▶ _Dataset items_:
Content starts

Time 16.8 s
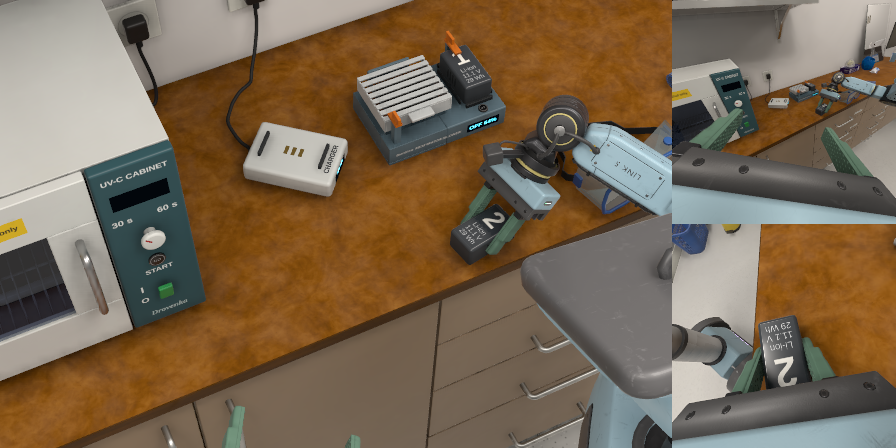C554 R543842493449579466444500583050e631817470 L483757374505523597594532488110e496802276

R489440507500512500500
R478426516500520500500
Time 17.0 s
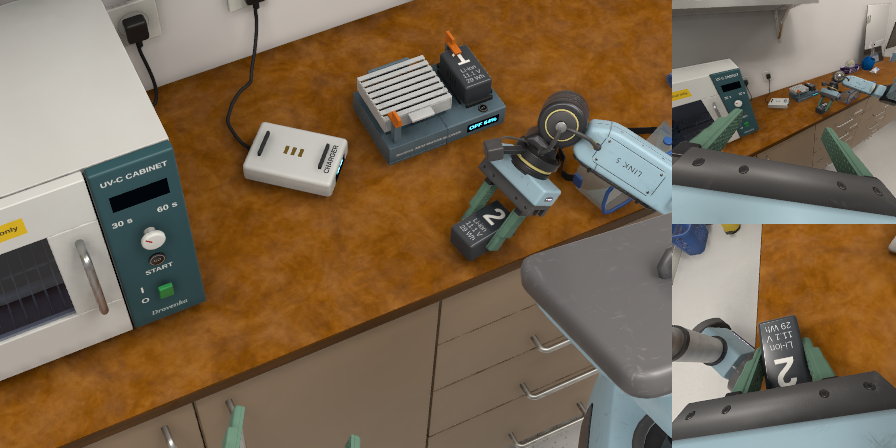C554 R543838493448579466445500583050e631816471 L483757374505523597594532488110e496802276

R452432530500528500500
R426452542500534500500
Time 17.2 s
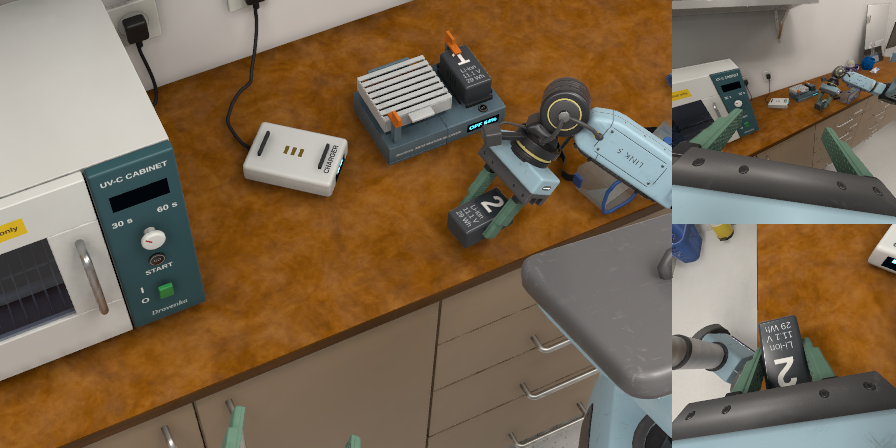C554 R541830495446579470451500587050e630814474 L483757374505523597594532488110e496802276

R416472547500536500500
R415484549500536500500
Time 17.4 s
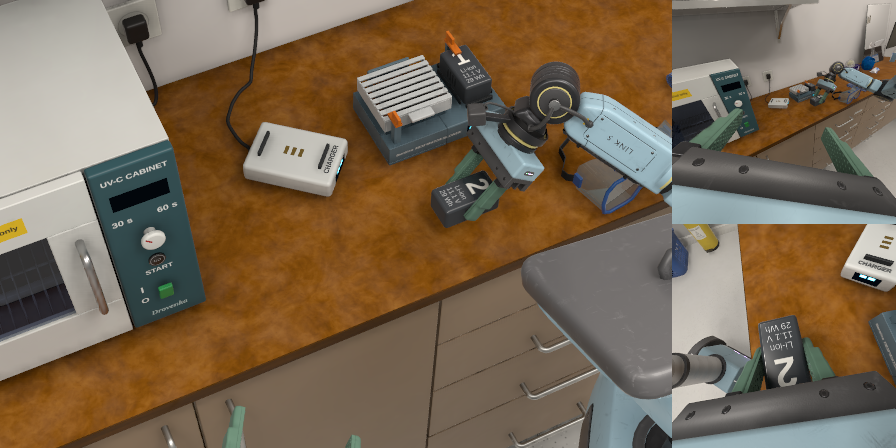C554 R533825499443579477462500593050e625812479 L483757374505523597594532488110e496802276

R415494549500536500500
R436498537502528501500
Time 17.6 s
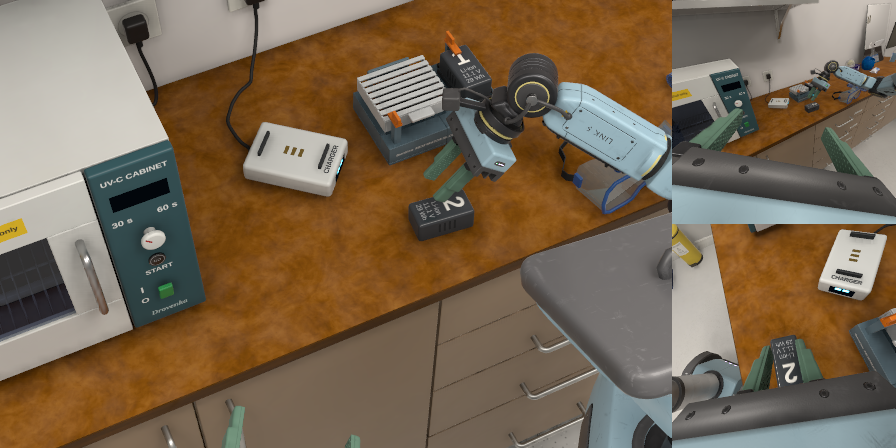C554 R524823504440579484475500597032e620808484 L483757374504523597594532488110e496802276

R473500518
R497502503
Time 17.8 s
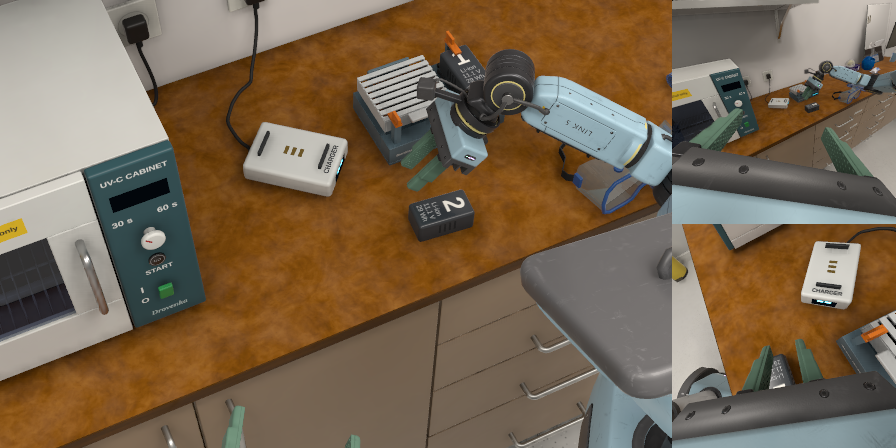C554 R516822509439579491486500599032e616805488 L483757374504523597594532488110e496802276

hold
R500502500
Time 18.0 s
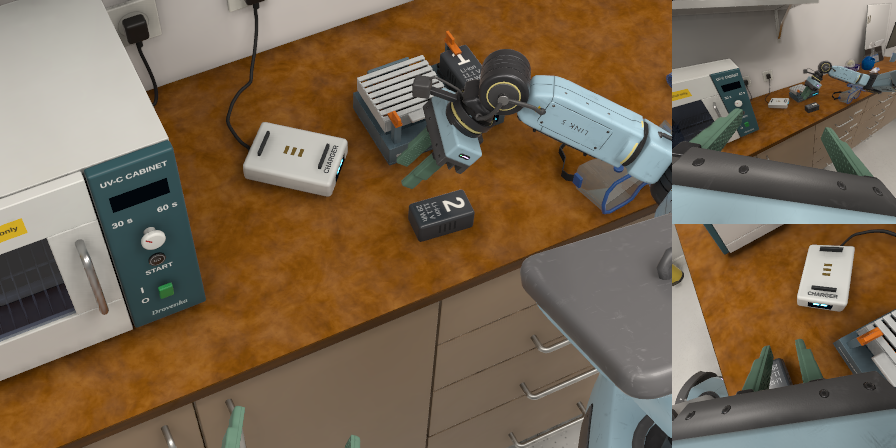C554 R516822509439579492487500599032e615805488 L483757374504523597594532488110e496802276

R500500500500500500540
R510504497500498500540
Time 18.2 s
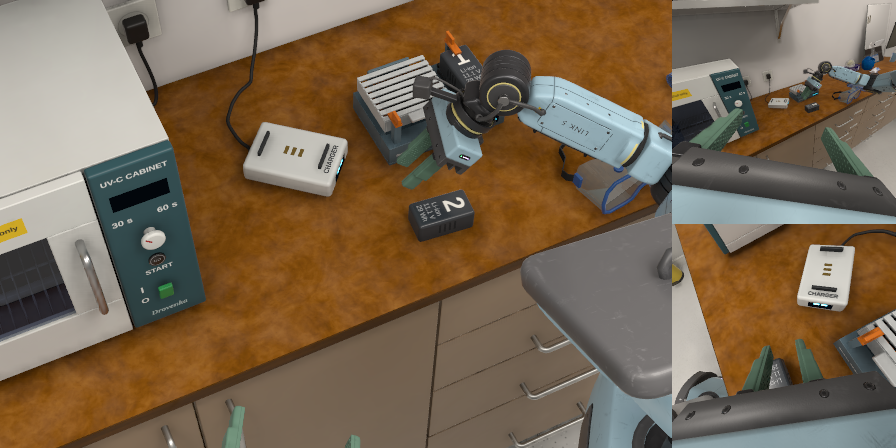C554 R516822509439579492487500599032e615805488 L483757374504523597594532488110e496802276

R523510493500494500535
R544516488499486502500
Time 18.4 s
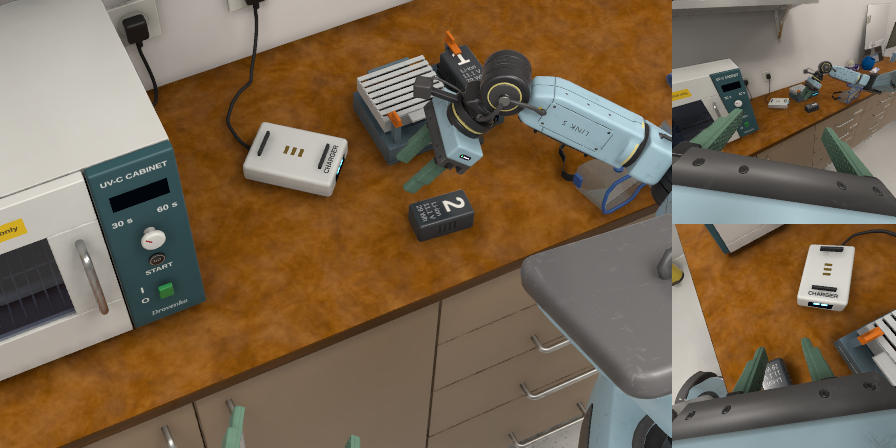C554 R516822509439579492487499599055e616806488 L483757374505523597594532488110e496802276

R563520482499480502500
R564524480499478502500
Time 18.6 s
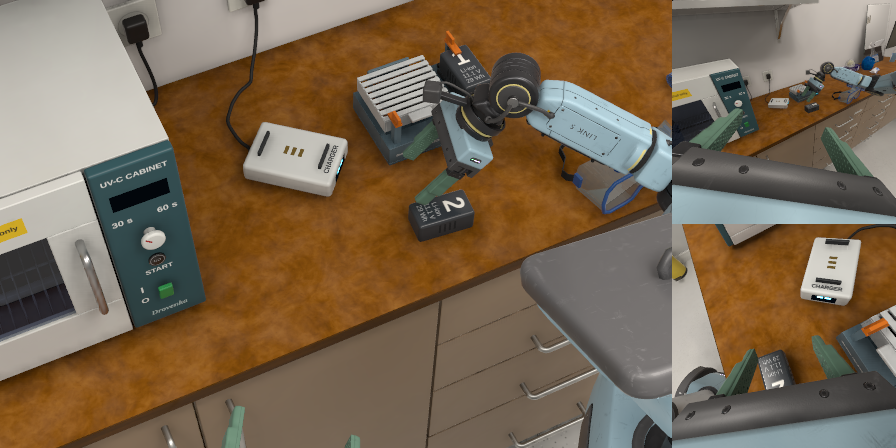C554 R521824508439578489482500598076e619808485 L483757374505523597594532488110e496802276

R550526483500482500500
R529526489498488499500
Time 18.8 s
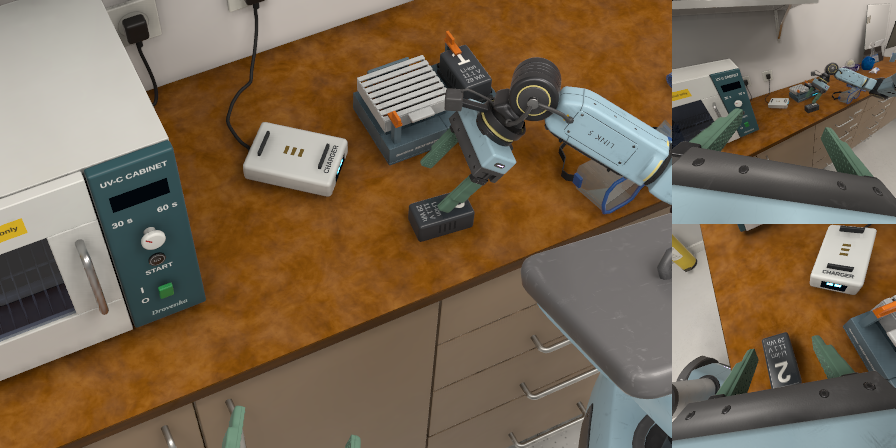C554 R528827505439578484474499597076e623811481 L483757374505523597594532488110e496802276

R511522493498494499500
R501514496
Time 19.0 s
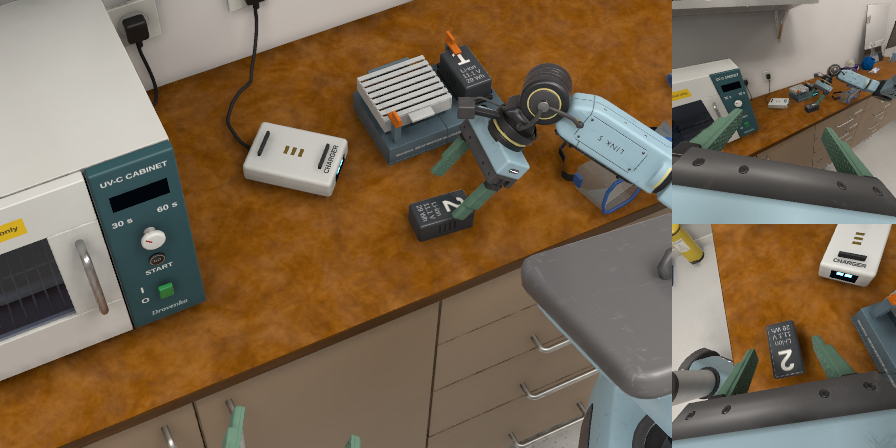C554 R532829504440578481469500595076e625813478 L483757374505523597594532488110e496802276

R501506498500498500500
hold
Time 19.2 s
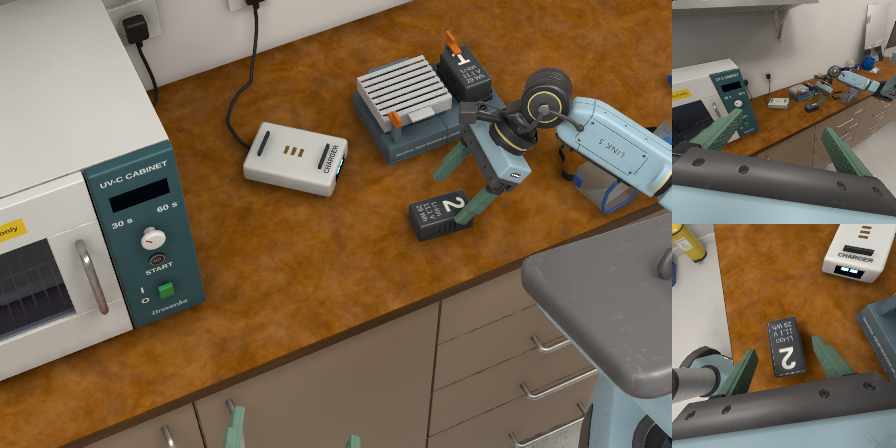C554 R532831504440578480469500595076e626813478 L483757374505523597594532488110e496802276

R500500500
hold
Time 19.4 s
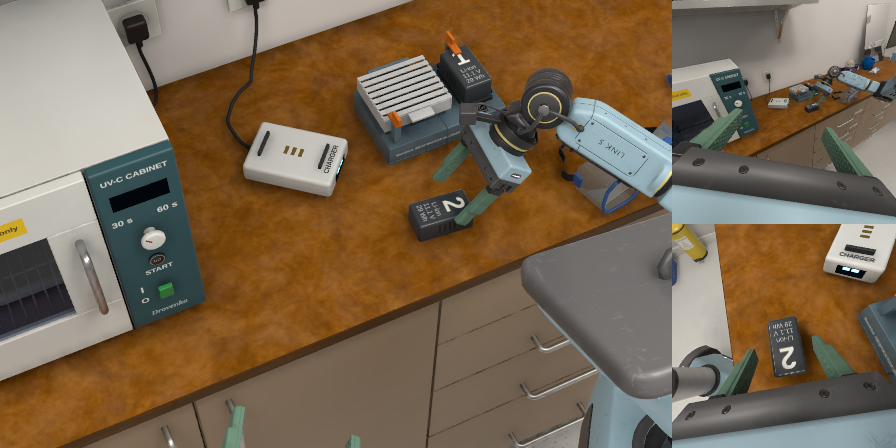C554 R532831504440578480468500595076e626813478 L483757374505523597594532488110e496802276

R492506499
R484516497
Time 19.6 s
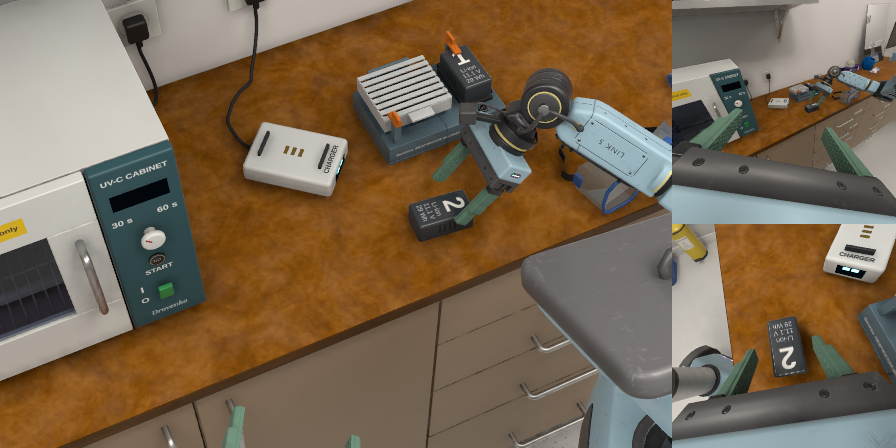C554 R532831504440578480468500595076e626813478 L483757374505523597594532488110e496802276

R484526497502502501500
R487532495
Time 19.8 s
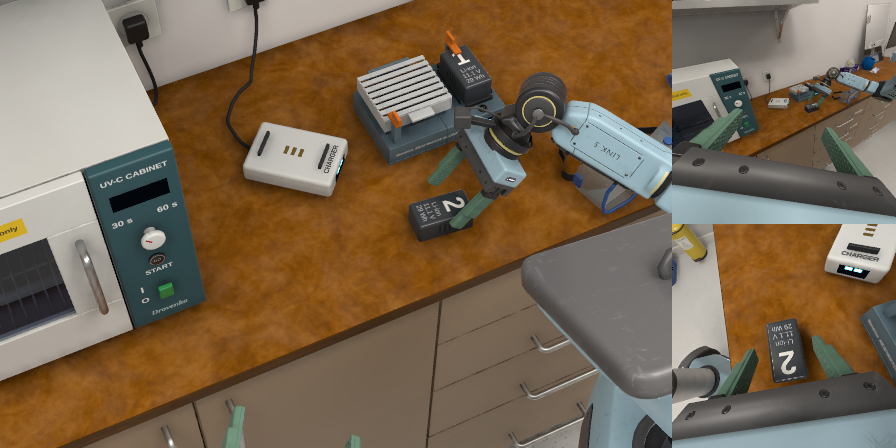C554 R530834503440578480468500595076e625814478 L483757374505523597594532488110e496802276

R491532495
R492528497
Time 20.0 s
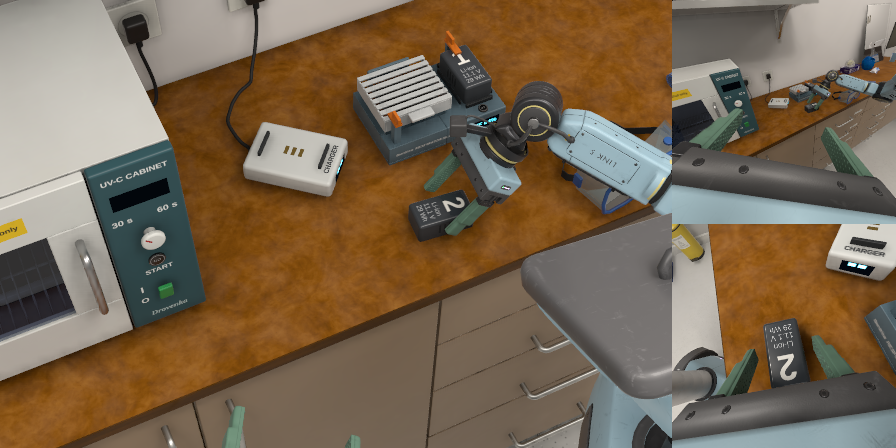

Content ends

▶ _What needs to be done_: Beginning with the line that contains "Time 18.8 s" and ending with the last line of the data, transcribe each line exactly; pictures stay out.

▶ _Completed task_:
Time 18.8 s
C554 R528827505439578484474499597076e623811481 L483757374505523597594532488110e496802276

R511522493498494499500
R501514496
Time 19.0 s
C554 R532829504440578481469500595076e625813478 L483757374505523597594532488110e496802276

R501506498500498500500
hold
Time 19.2 s
C554 R532831504440578480469500595076e626813478 L483757374505523597594532488110e496802276

R500500500
hold
Time 19.4 s
C554 R532831504440578480468500595076e626813478 L483757374505523597594532488110e496802276

R492506499
R484516497
Time 19.6 s
C554 R532831504440578480468500595076e626813478 L483757374505523597594532488110e496802276

R484526497502502501500
R487532495
Time 19.8 s
C554 R530834503440578480468500595076e625814478 L483757374505523597594532488110e496802276

R491532495
R492528497
Time 20.0 s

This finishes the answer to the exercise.